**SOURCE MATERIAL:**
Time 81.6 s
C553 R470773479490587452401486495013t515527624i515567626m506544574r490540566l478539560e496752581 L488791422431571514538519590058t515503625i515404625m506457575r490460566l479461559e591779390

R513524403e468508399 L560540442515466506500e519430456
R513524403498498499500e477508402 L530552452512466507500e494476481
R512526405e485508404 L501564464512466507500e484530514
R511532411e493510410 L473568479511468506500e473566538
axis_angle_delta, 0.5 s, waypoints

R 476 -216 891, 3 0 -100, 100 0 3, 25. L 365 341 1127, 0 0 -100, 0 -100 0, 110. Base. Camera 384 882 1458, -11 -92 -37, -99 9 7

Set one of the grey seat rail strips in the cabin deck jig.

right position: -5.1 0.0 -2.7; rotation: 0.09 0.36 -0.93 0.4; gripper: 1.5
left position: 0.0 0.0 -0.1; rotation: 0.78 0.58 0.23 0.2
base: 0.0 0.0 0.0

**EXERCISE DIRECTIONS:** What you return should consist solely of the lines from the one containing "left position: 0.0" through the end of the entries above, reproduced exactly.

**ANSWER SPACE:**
left position: 0.0 0.0 -0.1; rotation: 0.78 0.58 0.23 0.2
base: 0.0 0.0 0.0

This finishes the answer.